1. At a Glance — The Monopoly Everyone Fears, But Nobody Understands
Imagine running a business where you don’t produce electricity, don’t burn coal, don’t build transmission lines, don’t deal with discom receivables from hell… yet make 84% operating margins.
That’s Indian Energy Exchange.
And yet the stock trades at barely 22.8 times earnings, while sleepy global exchanges often command cult valuations.
Why?
Because one phrase has terrorized investors:
Market Coupling.
Two words.
Half the market reacts to it like apocalypse.
But while everyone was debating whether regulation will kill the exchange model, IEX quietly delivered:
- FY26 electricity volume up 17%
- Revenue up to ₹747 crore
- PAT at ₹493 crore
- RTM growth 41%
- 84% operating margins still absurdly intact
Read that again.
This thing is throwing off margins usually associated with software monopolies… in power markets.
And the irony?
Market treats it like a regulated utility.

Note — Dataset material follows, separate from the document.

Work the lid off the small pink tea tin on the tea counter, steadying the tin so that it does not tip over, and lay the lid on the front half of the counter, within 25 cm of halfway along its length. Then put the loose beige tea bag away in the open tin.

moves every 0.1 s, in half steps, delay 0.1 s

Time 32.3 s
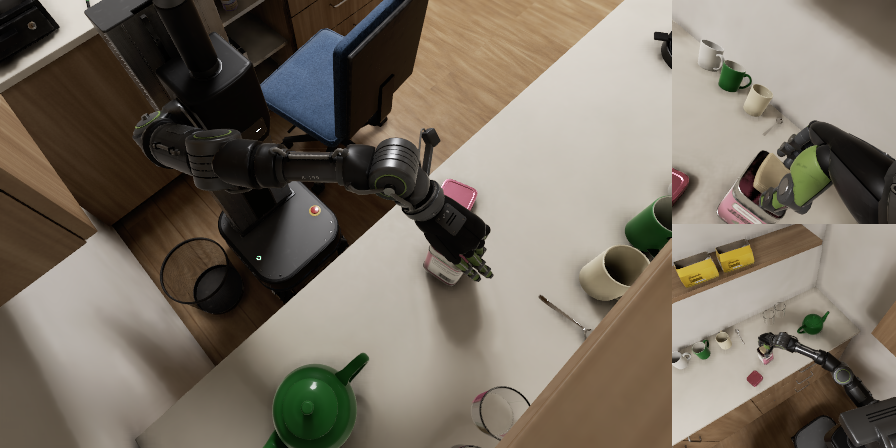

That disconnect is the entire story.
Because beneath the “power exchange” label sits something stranger:
- electricity marketplace
- gas exchange optionality
- carbon exchange seed
- possible coal exchange
- derivatives tailwind
- capacity market optionality
- renewable transition beneficiary
This is starting to look less like one product and more like financial market infrastructure disguised as boring power plumbing.
And then comes the twist.
Despite all regulatory panic, management may actually have walked the talk from old concalls — something rarer than honest IPO projections.
Volumes rose.
IGX scaling.
Carbon optionality emerging.
New products pipeline alive.
Question:
Is this a misunderstood compounding machine…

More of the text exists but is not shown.